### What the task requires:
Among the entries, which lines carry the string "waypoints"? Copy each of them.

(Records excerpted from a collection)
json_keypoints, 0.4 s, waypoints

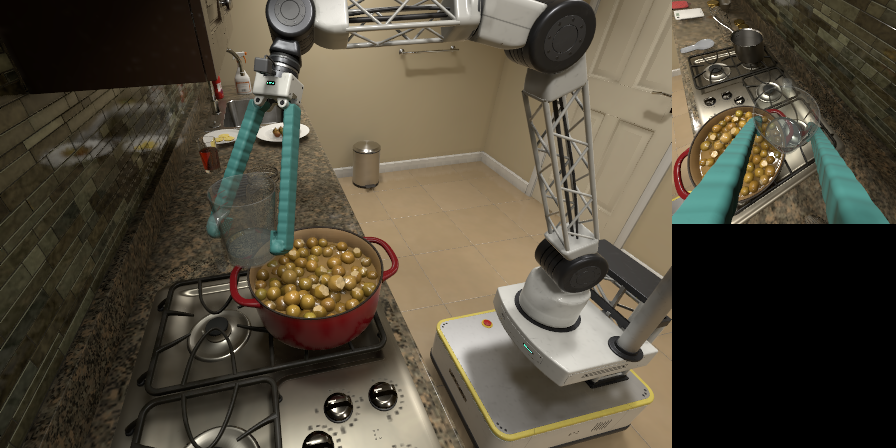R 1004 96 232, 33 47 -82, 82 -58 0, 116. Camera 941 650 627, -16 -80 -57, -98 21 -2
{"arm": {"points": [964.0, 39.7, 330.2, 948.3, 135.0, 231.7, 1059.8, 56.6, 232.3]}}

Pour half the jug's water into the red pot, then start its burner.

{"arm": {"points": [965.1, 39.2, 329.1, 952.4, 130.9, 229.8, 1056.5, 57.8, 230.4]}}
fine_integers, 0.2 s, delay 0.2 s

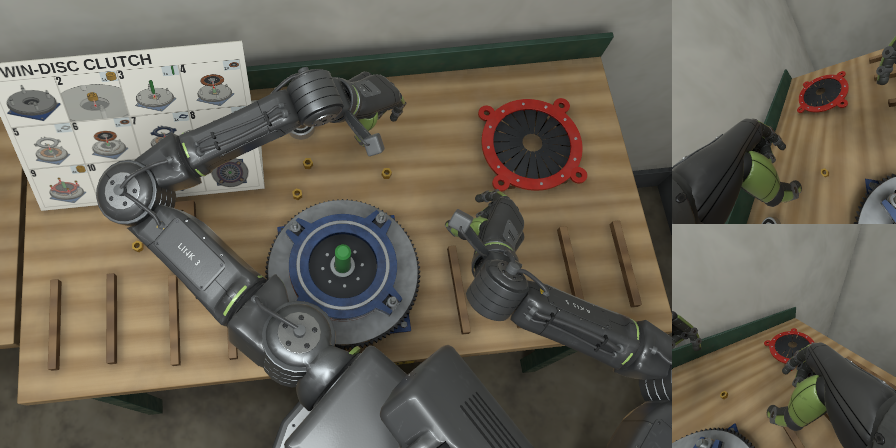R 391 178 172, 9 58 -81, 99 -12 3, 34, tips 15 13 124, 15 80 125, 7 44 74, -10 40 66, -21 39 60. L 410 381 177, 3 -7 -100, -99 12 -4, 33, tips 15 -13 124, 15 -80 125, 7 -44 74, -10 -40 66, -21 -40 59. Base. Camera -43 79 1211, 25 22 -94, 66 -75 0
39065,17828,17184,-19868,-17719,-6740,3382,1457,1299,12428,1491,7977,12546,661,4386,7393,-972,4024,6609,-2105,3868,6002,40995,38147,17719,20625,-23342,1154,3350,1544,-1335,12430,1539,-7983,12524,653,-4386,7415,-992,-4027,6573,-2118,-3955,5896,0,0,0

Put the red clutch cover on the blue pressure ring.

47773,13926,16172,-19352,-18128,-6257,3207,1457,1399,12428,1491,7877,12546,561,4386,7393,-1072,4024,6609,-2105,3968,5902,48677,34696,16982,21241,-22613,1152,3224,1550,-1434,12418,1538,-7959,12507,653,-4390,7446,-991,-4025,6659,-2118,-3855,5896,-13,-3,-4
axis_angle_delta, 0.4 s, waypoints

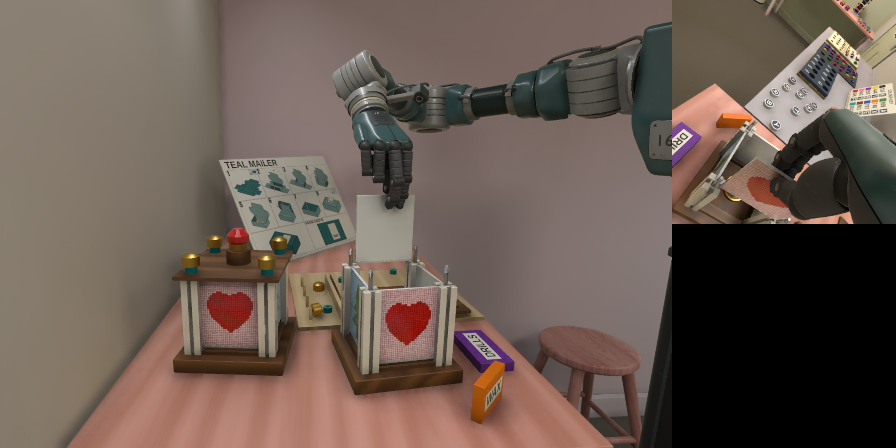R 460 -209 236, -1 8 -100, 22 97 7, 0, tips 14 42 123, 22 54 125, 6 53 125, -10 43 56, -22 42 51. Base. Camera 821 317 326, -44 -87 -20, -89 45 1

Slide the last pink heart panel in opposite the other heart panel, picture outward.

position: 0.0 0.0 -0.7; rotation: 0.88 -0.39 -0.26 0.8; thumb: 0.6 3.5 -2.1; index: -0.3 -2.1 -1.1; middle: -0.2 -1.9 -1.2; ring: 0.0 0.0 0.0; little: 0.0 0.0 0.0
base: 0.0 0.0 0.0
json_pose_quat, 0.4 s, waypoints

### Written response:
json_keypoints, 0.4 s, waypoints
axis_angle_delta, 0.4 s, waypoints
json_pose_quat, 0.4 s, waypoints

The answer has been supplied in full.